Но в наше время пестрая толпа этих платонических поклонников истины, которые одним своим существованием опровергали тот сократовский взгляд, что ясное знание истины достаточно для добродетели, — начинает все более и более редеть, и все смелее, но и безумнее, выступают люди другого рода, которые не только видят истину, но и ненавидят её, — именно потому ненавидят её, что слишком хорошо видят её, не теоретически и эстетически только, а со всеми её практическими требованиями и последствиями. Они ненавидят истину за то, что она обязывает их к действиям, которых они не хотят. Кроме духовно–слепых, утративших способность ясного зрения в силу болезни души, унаследованной от предков и приобретенной собственными привычными грехами, — слепых, которые еще могут исцелиться и прозреть, и кроме тех, которых духовное зрение ограничено лишь одною стороною истины, и которые, хотя с большим трудом, но все–таки допускают исцеление, есть еще души, сознательно, по собственному решению ослепляющие себя из ненависти к истине, которую они видят вполне и со всех сторон. Такие самоослепленные не могут быть исцелены, потому что они не хотят исцеления.
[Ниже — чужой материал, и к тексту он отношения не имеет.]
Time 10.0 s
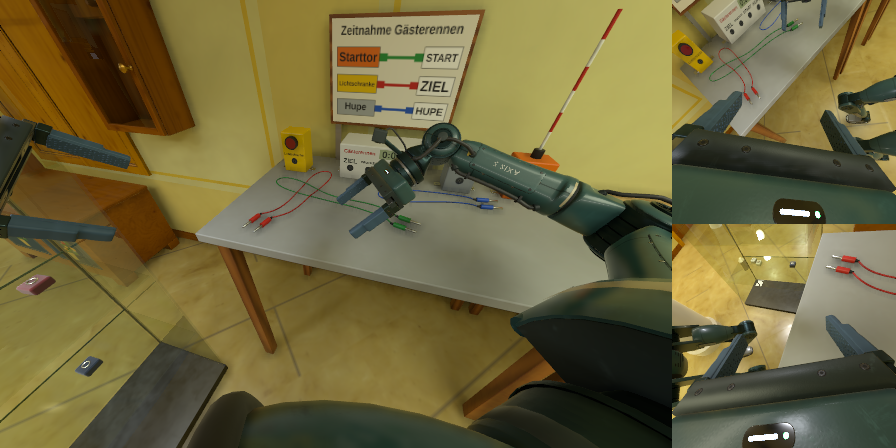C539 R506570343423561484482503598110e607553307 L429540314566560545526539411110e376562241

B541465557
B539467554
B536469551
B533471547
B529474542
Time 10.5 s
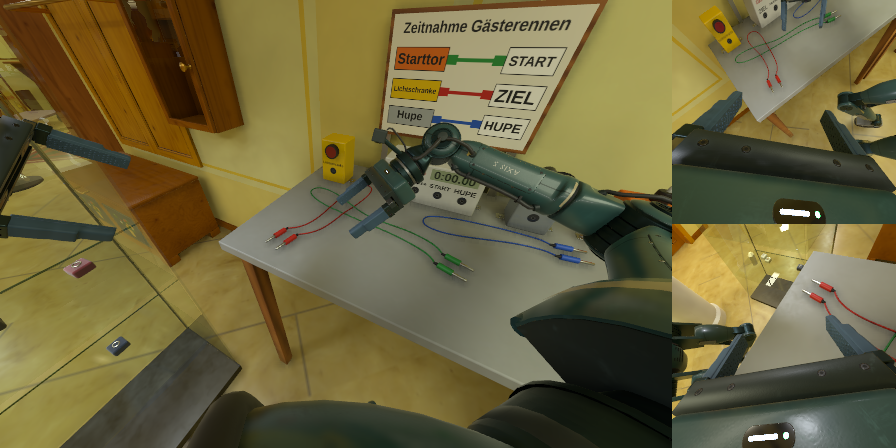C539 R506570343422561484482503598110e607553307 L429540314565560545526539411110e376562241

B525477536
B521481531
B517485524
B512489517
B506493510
Если не останавливаться на внешних оболочках, легко ощутить это духовное зерно зла: ненависть к истине за то добро, которое она выражает, которого она требует и к которому ведет. Едва ли можно ненавидеть истину только теоретическую — за то одно, что она истина; едва ли кто–нибудь отрицал с ненавистью, что дважды два четыре, — но, если суждение формальное столь же достоверное, как и это, связано по своему содержанию с каким–нибудь нравственным требованием, — как много людей вооружится против него с яростью.
Возненавидев истину за усмотренную ими связь её с добром, эти люди естественно отворачиваются от неё и перестают её видеть, только чувствуя за своими плечами её враждебное присутствие. Ослепленные ненавистью в своем сердце, они скоро теряют и умственное зрение и становятся под конец немощными и безвредными. Все дело в том, что внутренняя, существенная связь между добром и истиной не может быть окончательно порвана. Поэтому, если люди умственно слепые от наследственных и приобретенных грехов, но сохраняющие в сердце своем семя добра, неизбежно кончат тем, что прозреют и увидят истину, то столь же неизбежно люди зрячие, хорошо видящие истину, но ненавидящие её в сердце своем за то добро, которое есть в ней, — неизбежно они под конец ослепнут и умственно. Это постепенное просвещение добрых слепых и ослепление злых зрячих составляет основной нравственный смысл исторического процесса или всемирного суда, как сказано: «На суд Я в мир сей пришел, чтобы невидящие увидели, а видящие стали слепыми».